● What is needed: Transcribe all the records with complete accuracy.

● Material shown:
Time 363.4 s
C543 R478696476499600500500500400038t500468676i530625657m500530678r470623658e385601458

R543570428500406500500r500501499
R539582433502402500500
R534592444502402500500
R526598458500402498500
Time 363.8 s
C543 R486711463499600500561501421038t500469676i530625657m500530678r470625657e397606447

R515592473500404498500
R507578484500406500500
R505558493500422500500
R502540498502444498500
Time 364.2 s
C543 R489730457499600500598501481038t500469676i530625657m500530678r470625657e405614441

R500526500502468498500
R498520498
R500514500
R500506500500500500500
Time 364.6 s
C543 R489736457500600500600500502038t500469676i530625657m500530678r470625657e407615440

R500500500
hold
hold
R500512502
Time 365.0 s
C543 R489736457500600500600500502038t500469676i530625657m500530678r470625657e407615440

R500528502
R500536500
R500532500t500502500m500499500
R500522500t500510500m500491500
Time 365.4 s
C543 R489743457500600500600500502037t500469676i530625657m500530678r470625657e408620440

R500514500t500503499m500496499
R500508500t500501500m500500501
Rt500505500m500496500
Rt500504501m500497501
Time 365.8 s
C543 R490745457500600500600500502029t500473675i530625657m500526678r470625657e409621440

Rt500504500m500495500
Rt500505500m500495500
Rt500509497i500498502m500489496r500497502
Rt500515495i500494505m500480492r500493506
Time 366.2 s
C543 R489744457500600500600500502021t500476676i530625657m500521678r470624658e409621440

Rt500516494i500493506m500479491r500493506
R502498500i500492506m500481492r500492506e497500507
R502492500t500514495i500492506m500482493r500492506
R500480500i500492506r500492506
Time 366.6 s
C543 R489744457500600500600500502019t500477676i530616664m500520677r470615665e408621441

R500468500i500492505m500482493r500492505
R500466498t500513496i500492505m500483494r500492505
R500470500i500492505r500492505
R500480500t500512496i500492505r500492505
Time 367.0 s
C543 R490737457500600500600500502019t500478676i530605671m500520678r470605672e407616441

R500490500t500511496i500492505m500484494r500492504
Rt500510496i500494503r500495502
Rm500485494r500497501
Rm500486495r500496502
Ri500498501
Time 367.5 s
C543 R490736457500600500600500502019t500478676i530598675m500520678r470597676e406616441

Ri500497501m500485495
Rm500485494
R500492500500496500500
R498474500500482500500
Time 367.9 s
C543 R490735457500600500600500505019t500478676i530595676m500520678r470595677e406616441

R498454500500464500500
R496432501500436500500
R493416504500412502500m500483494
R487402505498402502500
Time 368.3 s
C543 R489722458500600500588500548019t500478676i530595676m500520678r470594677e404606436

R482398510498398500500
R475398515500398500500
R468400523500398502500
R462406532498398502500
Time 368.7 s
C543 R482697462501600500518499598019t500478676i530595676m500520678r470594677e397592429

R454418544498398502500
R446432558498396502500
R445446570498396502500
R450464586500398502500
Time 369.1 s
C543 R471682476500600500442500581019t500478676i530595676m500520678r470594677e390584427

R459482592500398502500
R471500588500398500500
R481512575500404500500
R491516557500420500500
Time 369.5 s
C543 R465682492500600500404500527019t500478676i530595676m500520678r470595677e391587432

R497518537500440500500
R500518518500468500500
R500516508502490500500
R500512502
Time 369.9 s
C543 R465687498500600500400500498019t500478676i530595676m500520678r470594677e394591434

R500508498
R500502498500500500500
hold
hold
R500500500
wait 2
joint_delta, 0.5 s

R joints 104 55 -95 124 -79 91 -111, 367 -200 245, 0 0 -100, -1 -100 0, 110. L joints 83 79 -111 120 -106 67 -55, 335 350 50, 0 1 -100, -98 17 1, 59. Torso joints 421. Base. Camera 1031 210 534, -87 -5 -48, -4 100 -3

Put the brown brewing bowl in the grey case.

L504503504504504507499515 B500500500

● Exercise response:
Time 363.4 s
C543 R478696476499600500500500400038t500468676i530625657m500530678r470623658e385601458

R543570428500406500500r500501499
R539582433502402500500
R534592444502402500500
R526598458500402498500
Time 363.8 s
C543 R486711463499600500561501421038t500469676i530625657m500530678r470625657e397606447

R515592473500404498500
R507578484500406500500
R505558493500422500500
R502540498502444498500
Time 364.2 s
C543 R489730457499600500598501481038t500469676i530625657m500530678r470625657e405614441

R500526500502468498500
R498520498
R500514500
R500506500500500500500
Time 364.6 s
C543 R489736457500600500600500502038t500469676i530625657m500530678r470625657e407615440

R500500500
hold
hold
R500512502
Time 365.0 s
C543 R489736457500600500600500502038t500469676i530625657m500530678r470625657e407615440

R500528502
R500536500
R500532500t500502500m500499500
R500522500t500510500m500491500
Time 365.4 s
C543 R489743457500600500600500502037t500469676i530625657m500530678r470625657e408620440

R500514500t500503499m500496499
R500508500t500501500m500500501
Rt500505500m500496500
Rt500504501m500497501
Time 365.8 s
C543 R490745457500600500600500502029t500473675i530625657m500526678r470625657e409621440

Rt500504500m500495500
Rt500505500m500495500
Rt500509497i500498502m500489496r500497502
Rt500515495i500494505m500480492r500493506
Time 366.2 s
C543 R489744457500600500600500502021t500476676i530625657m500521678r470624658e409621440

Rt500516494i500493506m500479491r500493506
R502498500i500492506m500481492r500492506e497500507
R502492500t500514495i500492506m500482493r500492506
R500480500i500492506r500492506
Time 366.6 s
C543 R489744457500600500600500502019t500477676i530616664m500520677r470615665e408621441

R500468500i500492505m500482493r500492505
R500466498t500513496i500492505m500483494r500492505
R500470500i500492505r500492505
R500480500t500512496i500492505r500492505
Time 367.0 s
C543 R490737457500600500600500502019t500478676i530605671m500520678r470605672e407616441

R500490500t500511496i500492505m500484494r500492504
Rt500510496i500494503r500495502
Rm500485494r500497501
Rm500486495r500496502
Ri500498501
Time 367.5 s
C543 R490736457500600500600500502019t500478676i530598675m500520678r470597676e406616441

Ri500497501m500485495
Rm500485494
R500492500500496500500
R498474500500482500500
Time 367.9 s
C543 R490735457500600500600500505019t500478676i530595676m500520678r470595677e406616441

R498454500500464500500
R496432501500436500500
R493416504500412502500m500483494
R487402505498402502500
Time 368.3 s
C543 R489722458500600500588500548019t500478676i530595676m500520678r470594677e404606436

R482398510498398500500
R475398515500398500500
R468400523500398502500
R462406532498398502500
Time 368.7 s
C543 R482697462501600500518499598019t500478676i530595676m500520678r470594677e397592429

R454418544498398502500
R446432558498396502500
R445446570498396502500
R450464586500398502500
Time 369.1 s
C543 R471682476500600500442500581019t500478676i530595676m500520678r470594677e390584427

R459482592500398502500
R471500588500398500500
R481512575500404500500
R491516557500420500500
Time 369.5 s
C543 R465682492500600500404500527019t500478676i530595676m500520678r470595677e391587432

R497518537500440500500
R500518518500468500500
R500516508502490500500
R500512502
Time 369.9 s
C543 R465687498500600500400500498019t500478676i530595676m500520678r470594677e394591434

R500508498
R500502498500500500500
hold
hold
R500500500
wait 2
joint_delta, 0.5 s

R joints 104 55 -95 124 -79 91 -111, 367 -200 245, 0 0 -100, -1 -100 0, 110. L joints 83 79 -111 120 -106 67 -55, 335 350 50, 0 1 -100, -98 17 1, 59. Torso joints 421. Base. Camera 1031 210 534, -87 -5 -48, -4 100 -3

Put the brown brewing bowl in the grey case.

L504503504504504507499515 B500500500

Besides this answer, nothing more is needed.